Common token classes.

  1. One for each keyword. The pattern is trivial.
  2. One for each operator or class of operators. A typical class is the comparison operators. Note that these have the same precedence. We might have + and - as the same token, but not + and *.
  3. One for all identifiers (e.g. variables, user defined type names, etc).
  4. Constants (i.e., manifest constants) such as 6 or “hello”, but not a constant identifier such as “quantum” in the Java statement.
    “static final int quantum = 3;”. There might be one token for integer constants, one for real, one for string, etc.
  5. One for each punctuation symbol.

Homework: 3.3.

3.1.3: Attributes for Tokens

We saw an example of attributes in the last chapter.

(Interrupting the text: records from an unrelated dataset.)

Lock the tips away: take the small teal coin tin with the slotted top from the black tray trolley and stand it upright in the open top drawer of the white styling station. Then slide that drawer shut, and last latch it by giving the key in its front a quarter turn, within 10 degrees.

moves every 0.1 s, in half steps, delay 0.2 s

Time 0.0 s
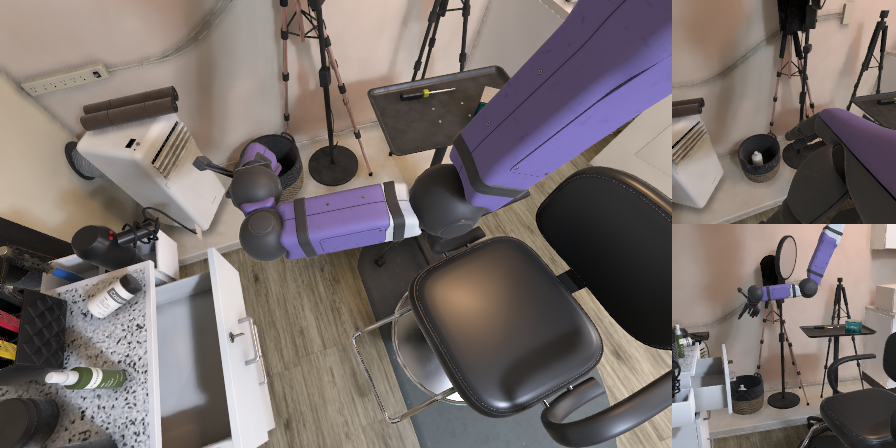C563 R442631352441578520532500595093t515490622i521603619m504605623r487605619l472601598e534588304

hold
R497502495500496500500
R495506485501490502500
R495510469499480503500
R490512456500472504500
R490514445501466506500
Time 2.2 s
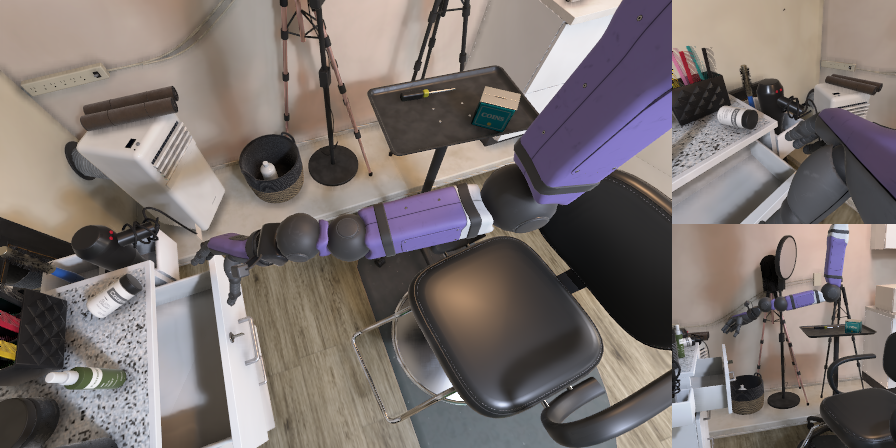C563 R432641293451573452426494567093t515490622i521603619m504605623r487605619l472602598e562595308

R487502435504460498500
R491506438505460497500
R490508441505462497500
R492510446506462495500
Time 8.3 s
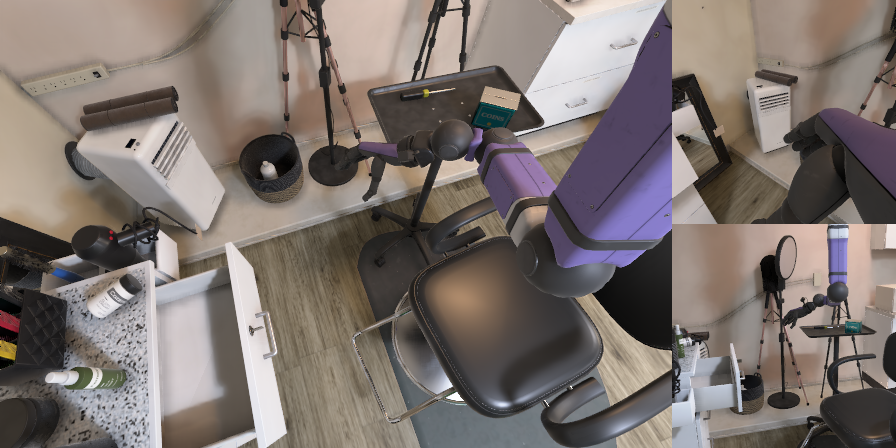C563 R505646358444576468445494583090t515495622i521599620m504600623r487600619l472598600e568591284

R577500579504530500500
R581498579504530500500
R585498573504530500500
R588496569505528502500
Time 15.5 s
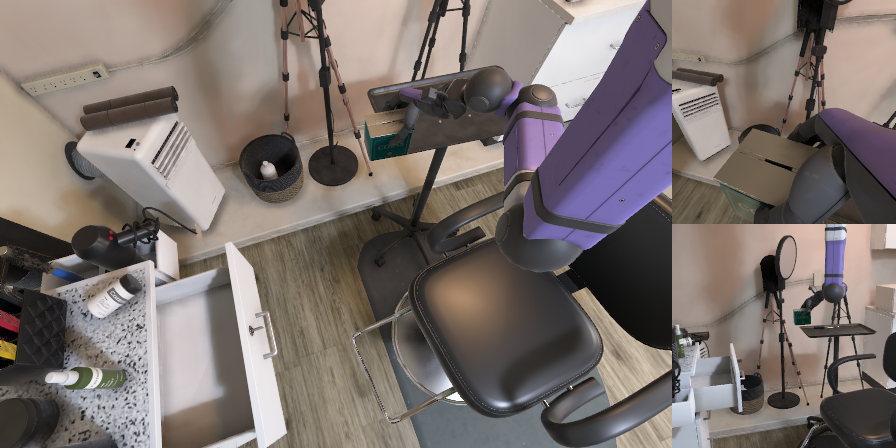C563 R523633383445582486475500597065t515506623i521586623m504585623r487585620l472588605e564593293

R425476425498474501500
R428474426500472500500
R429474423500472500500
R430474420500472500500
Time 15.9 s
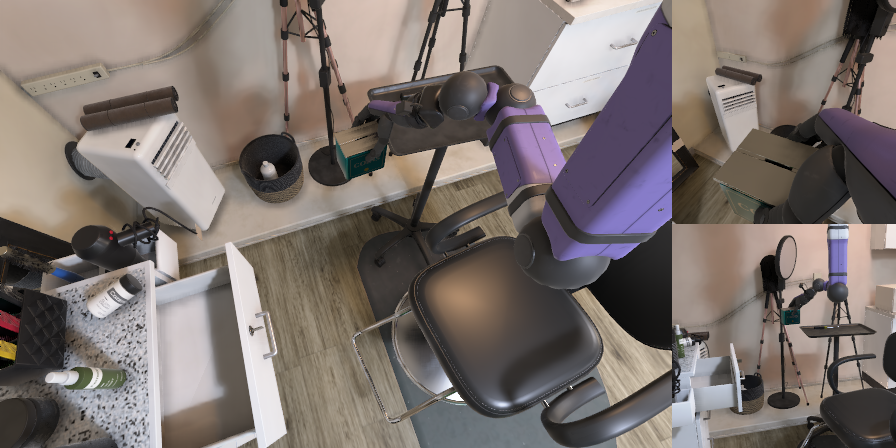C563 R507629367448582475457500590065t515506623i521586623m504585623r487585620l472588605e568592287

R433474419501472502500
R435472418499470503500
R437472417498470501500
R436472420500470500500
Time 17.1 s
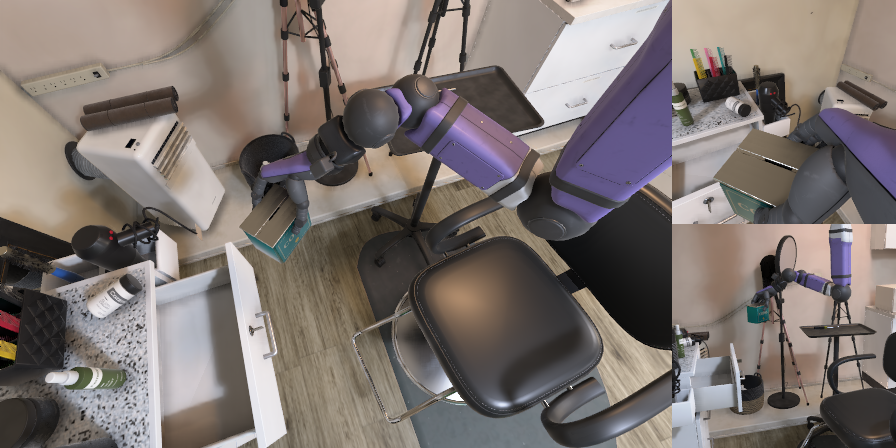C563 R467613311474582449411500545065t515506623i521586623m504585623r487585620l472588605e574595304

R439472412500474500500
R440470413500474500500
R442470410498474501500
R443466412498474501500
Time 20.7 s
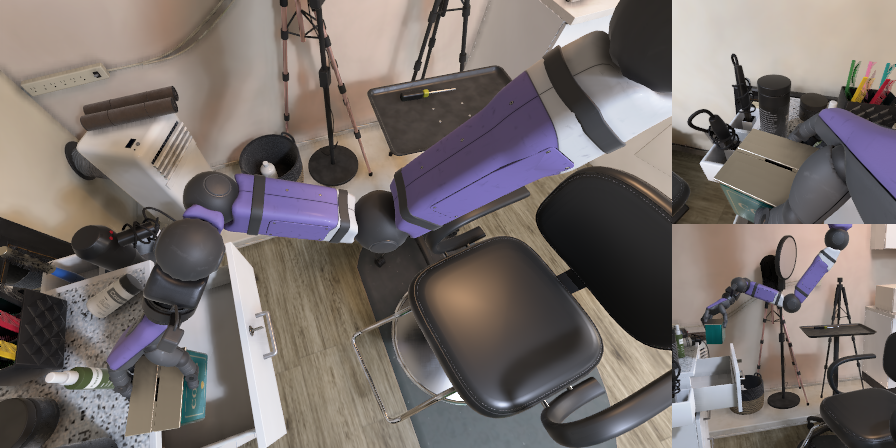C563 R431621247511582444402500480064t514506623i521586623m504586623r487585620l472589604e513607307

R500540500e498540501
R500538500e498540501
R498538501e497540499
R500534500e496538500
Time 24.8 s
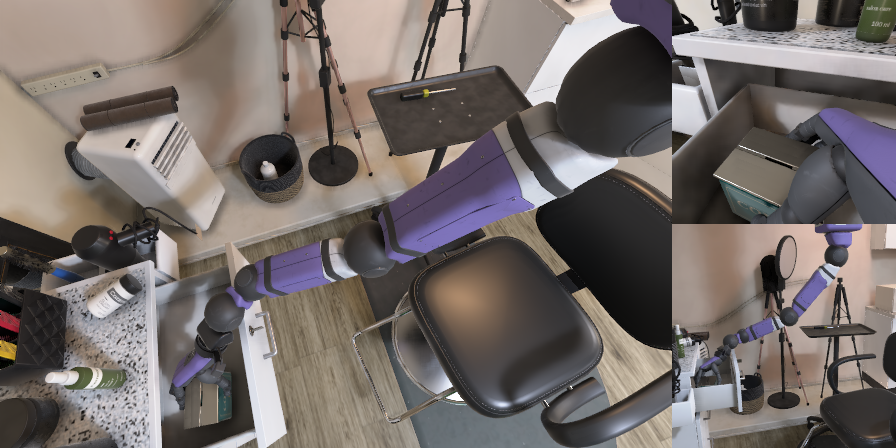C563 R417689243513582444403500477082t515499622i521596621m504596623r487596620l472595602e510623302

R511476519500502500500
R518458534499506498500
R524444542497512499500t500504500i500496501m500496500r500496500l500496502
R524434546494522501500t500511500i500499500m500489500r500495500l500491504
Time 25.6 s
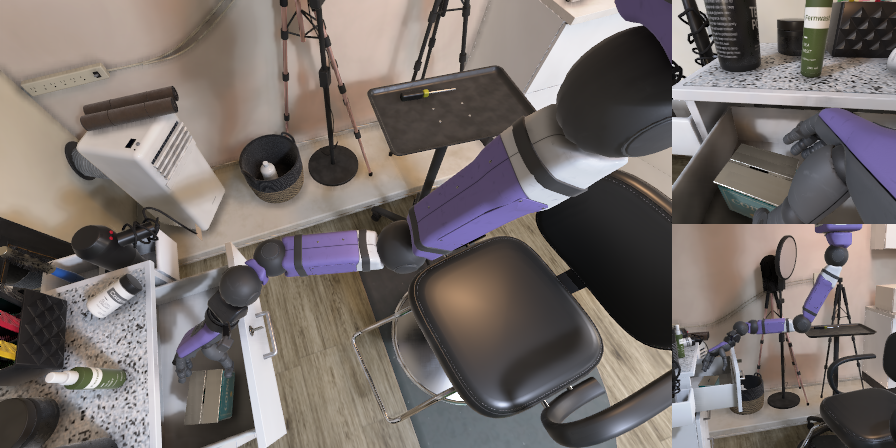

For tokens corresponding to keywords, attributes are not needed since the name of the token tells everything. But consider the token corresponding to integer constants. Just knowing that the we have a constant is not enough, subsequent stages of the compiler need to know the value of the constant. Similarly for the token identifier we need to distinguish one identifier from another. The normal method is for the attribute to specify the symbol table entry for this identifier.

3.1.4: Lexical Errors

We saw in this movie an example where parsing got “stuck” because we reduced the wrong part of the input string. We also learned about FIRST sets that enabled us to determine which production to apply when we are operating left to right on the input. For predictive parsers the FIRST sets for a given nonterminal are disjoint and so we know which production to apply. In general the FIRST sets might not be disjoint so we have to try all the productions whose FIRST set contains the lookahead symbol.

All the above assumed that the input was error free, i.e. that the source was a sentence in the language. What should we do when the input is erroneous and we get to a point where no production can be applied?

The simplest solution is to abort the compilation stating that the program is wrong, perhaps giving the line number and location where the parser could not proceed.

We would like to do better and at least find other errors. We could perhaps skip input up to a point where we can begin anew (e.g. after a statement ending semicolon), or perhaps make a small change to the input around lookahead so that we can proceed.